A court trial comes to nothing when a key witness is intimidated and refuses to testify, but the defendant is deported when police in Naples identify him as a fugitive from justice. Following the deportation, Lorelli travels to Italy to examine photographs of Italian criminals who are at large, hoping to identify other New York gangsters who could be deported to Italy. After he has mailed a list with the results of his research back to Giovanni in New York, Lorelli is attacked and killed.
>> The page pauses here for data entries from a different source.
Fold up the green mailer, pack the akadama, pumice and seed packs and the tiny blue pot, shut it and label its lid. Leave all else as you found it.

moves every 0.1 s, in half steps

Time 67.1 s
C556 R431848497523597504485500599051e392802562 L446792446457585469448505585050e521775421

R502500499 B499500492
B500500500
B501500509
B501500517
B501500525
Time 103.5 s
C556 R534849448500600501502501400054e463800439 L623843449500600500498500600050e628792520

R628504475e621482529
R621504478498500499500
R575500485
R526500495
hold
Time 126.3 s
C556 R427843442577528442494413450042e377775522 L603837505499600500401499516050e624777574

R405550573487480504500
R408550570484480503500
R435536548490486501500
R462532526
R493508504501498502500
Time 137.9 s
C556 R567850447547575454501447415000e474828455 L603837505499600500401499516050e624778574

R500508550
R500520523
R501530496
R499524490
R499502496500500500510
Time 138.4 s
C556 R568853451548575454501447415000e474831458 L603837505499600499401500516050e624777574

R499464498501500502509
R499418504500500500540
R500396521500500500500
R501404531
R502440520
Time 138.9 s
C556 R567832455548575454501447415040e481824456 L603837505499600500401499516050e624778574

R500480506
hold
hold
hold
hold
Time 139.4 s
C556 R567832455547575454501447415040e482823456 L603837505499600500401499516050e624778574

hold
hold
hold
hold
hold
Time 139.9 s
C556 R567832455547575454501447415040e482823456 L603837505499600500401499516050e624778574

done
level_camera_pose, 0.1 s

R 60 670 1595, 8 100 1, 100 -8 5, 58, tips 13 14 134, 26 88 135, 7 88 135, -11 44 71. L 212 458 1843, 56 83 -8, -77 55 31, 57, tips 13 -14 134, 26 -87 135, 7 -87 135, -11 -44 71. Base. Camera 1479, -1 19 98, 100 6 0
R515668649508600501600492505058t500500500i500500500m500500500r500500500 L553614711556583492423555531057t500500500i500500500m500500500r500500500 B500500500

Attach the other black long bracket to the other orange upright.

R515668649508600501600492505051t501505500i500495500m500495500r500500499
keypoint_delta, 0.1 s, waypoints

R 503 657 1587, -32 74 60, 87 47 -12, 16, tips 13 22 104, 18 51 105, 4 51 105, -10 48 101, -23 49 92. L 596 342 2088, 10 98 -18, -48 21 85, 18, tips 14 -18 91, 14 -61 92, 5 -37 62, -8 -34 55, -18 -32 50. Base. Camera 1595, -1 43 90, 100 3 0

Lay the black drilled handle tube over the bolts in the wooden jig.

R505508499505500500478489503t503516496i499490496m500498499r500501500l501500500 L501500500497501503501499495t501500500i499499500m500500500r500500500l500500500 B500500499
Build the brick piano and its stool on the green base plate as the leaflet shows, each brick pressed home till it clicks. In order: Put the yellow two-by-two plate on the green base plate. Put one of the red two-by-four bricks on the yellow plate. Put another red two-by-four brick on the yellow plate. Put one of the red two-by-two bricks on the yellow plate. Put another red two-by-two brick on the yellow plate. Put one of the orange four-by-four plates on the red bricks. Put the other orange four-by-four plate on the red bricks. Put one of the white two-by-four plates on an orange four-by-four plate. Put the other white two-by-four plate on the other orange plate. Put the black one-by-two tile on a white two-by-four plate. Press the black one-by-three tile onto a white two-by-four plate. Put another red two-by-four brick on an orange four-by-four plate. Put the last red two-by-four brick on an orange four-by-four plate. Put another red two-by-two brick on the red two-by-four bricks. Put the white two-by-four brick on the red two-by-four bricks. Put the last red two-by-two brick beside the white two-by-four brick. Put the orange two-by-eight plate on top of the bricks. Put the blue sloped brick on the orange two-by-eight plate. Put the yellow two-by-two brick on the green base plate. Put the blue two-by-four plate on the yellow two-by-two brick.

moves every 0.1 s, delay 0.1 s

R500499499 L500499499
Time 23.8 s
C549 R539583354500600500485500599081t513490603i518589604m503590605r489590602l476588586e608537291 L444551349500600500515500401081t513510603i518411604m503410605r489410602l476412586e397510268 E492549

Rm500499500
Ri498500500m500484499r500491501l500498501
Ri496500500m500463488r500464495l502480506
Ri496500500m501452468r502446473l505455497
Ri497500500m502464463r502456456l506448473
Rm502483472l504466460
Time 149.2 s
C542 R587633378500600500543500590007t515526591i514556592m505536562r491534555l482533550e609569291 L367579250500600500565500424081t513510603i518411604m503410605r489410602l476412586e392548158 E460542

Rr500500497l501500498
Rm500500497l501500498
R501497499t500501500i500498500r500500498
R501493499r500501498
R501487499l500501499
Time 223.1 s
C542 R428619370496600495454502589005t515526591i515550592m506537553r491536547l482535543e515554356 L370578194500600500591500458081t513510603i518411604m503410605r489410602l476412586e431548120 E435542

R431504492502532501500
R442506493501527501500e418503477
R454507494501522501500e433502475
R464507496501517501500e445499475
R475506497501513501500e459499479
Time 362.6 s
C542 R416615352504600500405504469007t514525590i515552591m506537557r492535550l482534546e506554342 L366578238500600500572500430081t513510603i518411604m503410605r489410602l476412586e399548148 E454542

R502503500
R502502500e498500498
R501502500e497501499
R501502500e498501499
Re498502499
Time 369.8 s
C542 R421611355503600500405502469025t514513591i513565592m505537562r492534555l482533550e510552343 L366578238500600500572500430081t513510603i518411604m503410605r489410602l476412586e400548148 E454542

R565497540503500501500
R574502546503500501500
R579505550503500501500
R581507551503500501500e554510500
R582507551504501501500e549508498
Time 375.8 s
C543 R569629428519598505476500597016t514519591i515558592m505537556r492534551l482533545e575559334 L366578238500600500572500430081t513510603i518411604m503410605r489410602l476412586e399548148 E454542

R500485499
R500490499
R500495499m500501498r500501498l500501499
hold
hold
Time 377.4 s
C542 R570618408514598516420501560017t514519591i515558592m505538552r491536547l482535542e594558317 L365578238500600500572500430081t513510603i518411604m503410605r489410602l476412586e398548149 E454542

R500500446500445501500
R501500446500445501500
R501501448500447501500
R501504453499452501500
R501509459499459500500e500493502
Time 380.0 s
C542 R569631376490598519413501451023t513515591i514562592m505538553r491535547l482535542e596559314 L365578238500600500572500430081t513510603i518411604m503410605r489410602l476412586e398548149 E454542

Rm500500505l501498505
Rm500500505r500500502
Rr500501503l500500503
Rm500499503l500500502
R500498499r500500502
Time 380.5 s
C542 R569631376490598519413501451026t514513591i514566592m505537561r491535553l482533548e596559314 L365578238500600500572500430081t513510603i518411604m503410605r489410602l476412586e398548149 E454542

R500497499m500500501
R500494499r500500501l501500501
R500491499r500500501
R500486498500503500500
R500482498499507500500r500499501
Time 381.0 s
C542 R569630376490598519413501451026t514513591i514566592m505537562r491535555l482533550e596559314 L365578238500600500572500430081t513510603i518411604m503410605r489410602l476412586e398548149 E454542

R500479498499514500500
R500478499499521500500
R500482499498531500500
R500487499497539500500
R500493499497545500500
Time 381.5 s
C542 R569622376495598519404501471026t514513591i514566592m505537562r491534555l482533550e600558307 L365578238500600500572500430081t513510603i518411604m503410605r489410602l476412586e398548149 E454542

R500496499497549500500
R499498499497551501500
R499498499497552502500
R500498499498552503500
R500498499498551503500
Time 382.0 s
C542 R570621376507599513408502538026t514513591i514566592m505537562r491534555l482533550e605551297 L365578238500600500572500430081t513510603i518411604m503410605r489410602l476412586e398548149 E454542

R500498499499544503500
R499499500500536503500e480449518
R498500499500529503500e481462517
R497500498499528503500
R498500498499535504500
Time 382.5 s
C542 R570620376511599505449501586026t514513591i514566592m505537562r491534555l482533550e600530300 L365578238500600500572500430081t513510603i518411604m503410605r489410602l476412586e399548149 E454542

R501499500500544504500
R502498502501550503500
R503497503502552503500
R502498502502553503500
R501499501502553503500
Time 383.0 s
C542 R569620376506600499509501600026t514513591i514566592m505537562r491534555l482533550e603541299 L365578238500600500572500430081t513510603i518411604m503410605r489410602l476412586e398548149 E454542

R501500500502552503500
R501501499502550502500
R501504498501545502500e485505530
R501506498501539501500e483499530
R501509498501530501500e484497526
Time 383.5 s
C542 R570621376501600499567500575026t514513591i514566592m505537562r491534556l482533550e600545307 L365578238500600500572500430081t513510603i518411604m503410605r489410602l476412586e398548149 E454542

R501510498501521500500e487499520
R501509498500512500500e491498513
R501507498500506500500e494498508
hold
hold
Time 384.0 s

In an attempt to prevent Lorelli's list from reaching the authorities, gangsters kidnap Isabella's young brother. Giovanni is captured while trying to save him and reveals the location of the list to the gangsters after they threaten to cripple the boy. After the gangsters acquire the list and the boy is released, Giovanni escapes and saves the list by igniting a bomb that he finds in the gangsters' hideout.

==Cast==

- Gene Kelly as Giovanni E. "Johnny" Columbo
- J. Carrol Naish as Louis Lorelli
- Teresa Celli as Isabella Gomboli
- Marc Lawrence as Caesar Xavier Serpi
- Frank Puglia as Carlo Sabballera
- Barry Kelley as Police Captain Thompson
- Mario Siletti as Benny Danetta / Nino
- Carl Milletaire as George Allani / Tomasino

- Peter Brocco as Roberto Columbo
- Eleonora von Mendelssohn as Maria Columbo
- Grazia Narciso as Mrs. Danetta
- Maurice Samuels as Moriani
- Burk Symon as Judge
- Bert Freed as Prosecutor
- Mimi Aguglia as Mrs. Sabballera

==Reception==
In a contemporary review for The New York Times, critic Bosley Crowther wrote:Even though M.-G.-M.'s "Black Hand" ... might cynically be designated as just a period gangster film, it has more to recommend it than a good, adventurous gangster plot. It has, in its picturization of New York's "little Italy" back in the unrestricted period of this century's first decade, some rather affecting indications of the crowded and troubled world, novel and mystifying, in which this city's Italian immigrants lived. ... Mr. Kelly is eminently .forceful as a young Italian-American who aspires to help his neighbors rid themselves of the bands of terrorists and extortionists which are fearfully known as "the Black Hand." ... One might tactfully question the simplicity of the plot, prepared by Luther Davis, as a wee bit theatrical. ... But the story and the direction of Richard Thorp [sic] have made much and well of opportunities for showing the nature and behavior of poor people in terror's grip. And the simple, human aspects of kidnappings, bombings and relations with the police are pathetically and humorously indicated. Herein lies the character of the film.Critic John L. Scott of the Los Angeles Times described the film as having "striking dramatic qualities" and wrote: "Excellent production values distinguish the film, which seems to carry a feeling of authenticity. ... Kelly presents an outstanding performance in this change of pace from dancing roles."

According to MGM records, the film earned $772,000 in the U.S. and Canada and $438,000 elsewhere, resulting in a loss of $55,000.